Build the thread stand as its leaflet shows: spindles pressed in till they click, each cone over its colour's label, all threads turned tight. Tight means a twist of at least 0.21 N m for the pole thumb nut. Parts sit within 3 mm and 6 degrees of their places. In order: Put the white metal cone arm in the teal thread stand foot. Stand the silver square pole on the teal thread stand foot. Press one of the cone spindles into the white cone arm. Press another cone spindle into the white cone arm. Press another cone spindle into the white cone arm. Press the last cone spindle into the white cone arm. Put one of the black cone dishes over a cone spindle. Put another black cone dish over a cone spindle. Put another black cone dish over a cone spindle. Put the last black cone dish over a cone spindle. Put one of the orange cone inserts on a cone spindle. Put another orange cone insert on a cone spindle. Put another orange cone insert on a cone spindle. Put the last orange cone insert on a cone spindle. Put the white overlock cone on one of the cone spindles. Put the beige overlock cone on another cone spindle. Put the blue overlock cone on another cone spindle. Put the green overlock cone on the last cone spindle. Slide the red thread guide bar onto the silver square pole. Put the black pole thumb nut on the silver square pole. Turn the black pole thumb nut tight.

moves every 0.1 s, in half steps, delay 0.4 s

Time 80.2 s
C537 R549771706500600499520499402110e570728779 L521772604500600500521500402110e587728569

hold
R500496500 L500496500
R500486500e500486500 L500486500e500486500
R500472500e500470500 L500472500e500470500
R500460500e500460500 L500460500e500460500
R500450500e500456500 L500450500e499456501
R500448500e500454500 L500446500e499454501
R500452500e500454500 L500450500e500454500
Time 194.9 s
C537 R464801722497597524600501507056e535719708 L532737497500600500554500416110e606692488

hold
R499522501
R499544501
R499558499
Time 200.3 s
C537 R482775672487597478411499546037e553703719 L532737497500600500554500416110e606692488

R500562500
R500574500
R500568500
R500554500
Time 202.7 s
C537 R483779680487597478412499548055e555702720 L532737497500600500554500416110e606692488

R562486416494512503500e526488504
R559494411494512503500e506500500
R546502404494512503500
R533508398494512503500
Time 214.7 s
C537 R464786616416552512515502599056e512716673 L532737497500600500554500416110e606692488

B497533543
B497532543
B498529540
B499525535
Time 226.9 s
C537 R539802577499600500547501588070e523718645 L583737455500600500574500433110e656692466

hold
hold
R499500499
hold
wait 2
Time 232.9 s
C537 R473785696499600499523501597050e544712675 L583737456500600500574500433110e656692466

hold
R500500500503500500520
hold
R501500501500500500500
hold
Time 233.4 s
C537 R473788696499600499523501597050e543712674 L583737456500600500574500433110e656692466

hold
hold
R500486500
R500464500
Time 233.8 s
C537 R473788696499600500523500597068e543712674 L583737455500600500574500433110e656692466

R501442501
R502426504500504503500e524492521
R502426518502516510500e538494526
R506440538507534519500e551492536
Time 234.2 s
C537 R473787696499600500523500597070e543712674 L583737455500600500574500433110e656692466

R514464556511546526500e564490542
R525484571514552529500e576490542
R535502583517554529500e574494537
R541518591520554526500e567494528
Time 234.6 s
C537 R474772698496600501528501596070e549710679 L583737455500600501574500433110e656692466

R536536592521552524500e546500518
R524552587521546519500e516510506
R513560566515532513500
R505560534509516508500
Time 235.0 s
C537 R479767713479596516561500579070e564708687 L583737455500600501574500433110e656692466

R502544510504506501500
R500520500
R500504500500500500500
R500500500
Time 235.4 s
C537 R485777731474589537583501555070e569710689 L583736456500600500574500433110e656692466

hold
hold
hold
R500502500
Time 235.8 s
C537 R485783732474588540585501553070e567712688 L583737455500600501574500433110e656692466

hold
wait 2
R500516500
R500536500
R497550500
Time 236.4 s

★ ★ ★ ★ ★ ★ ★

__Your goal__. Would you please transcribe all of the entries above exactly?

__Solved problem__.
Build the thread stand as its leaflet shows: spindles pressed in till they click, each cone over its colour's label, all threads turned tight. Tight means a twist of at least 0.21 N m for the pole thumb nut. Parts sit within 3 mm and 6 degrees of their places. In order: Put the white metal cone arm in the teal thread stand foot. Stand the silver square pole on the teal thread stand foot. Press one of the cone spindles into the white cone arm. Press another cone spindle into the white cone arm. Press another cone spindle into the white cone arm. Press the last cone spindle into the white cone arm. Put one of the black cone dishes over a cone spindle. Put another black cone dish over a cone spindle. Put another black cone dish over a cone spindle. Put the last black cone dish over a cone spindle. Put one of the orange cone inserts on a cone spindle. Put another orange cone insert on a cone spindle. Put another orange cone insert on a cone spindle. Put the last orange cone insert on a cone spindle. Put the white overlock cone on one of the cone spindles. Put the beige overlock cone on another cone spindle. Put the blue overlock cone on another cone spindle. Put the green overlock cone on the last cone spindle. Slide the red thread guide bar onto the silver square pole. Put the black pole thumb nut on the silver square pole. Turn the black pole thumb nut tight.

moves every 0.1 s, in half steps, delay 0.4 s

Time 80.2 s
C537 R549771706500600499520499402110e570728779 L521772604500600500521500402110e587728569

hold
R500496500 L500496500
R500486500e500486500 L500486500e500486500
R500472500e500470500 L500472500e500470500
R500460500e500460500 L500460500e500460500
R500450500e500456500 L500450500e499456501
R500448500e500454500 L500446500e499454501
R500452500e500454500 L500450500e500454500
Time 194.9 s
C537 R464801722497597524600501507056e535719708 L532737497500600500554500416110e606692488

hold
R499522501
R499544501
R499558499
Time 200.3 s
C537 R482775672487597478411499546037e553703719 L532737497500600500554500416110e606692488

R500562500
R500574500
R500568500
R500554500
Time 202.7 s
C537 R483779680487597478412499548055e555702720 L532737497500600500554500416110e606692488

R562486416494512503500e526488504
R559494411494512503500e506500500
R546502404494512503500
R533508398494512503500
Time 214.7 s
C537 R464786616416552512515502599056e512716673 L532737497500600500554500416110e606692488

B497533543
B497532543
B498529540
B499525535
Time 226.9 s
C537 R539802577499600500547501588070e523718645 L583737455500600500574500433110e656692466

hold
hold
R499500499
hold
wait 2
Time 232.9 s
C537 R473785696499600499523501597050e544712675 L583737456500600500574500433110e656692466

hold
R500500500503500500520
hold
R501500501500500500500
hold
Time 233.4 s
C537 R473788696499600499523501597050e543712674 L583737456500600500574500433110e656692466

hold
hold
R500486500
R500464500
Time 233.8 s
C537 R473788696499600500523500597068e543712674 L583737455500600500574500433110e656692466

R501442501
R502426504500504503500e524492521
R502426518502516510500e538494526
R506440538507534519500e551492536
Time 234.2 s
C537 R473787696499600500523500597070e543712674 L583737455500600500574500433110e656692466

R514464556511546526500e564490542
R525484571514552529500e576490542
R535502583517554529500e574494537
R541518591520554526500e567494528
Time 234.6 s
C537 R474772698496600501528501596070e549710679 L583737455500600501574500433110e656692466

R536536592521552524500e546500518
R524552587521546519500e516510506
R513560566515532513500
R505560534509516508500
Time 235.0 s
C537 R479767713479596516561500579070e564708687 L583737455500600501574500433110e656692466

R502544510504506501500
R500520500
R500504500500500500500
R500500500
Time 235.4 s
C537 R485777731474589537583501555070e569710689 L583736456500600500574500433110e656692466

hold
hold
hold
R500502500
Time 235.8 s
C537 R485783732474588540585501553070e567712688 L583737455500600501574500433110e656692466

hold
wait 2
R500516500
R500536500
R497550500
Time 236.4 s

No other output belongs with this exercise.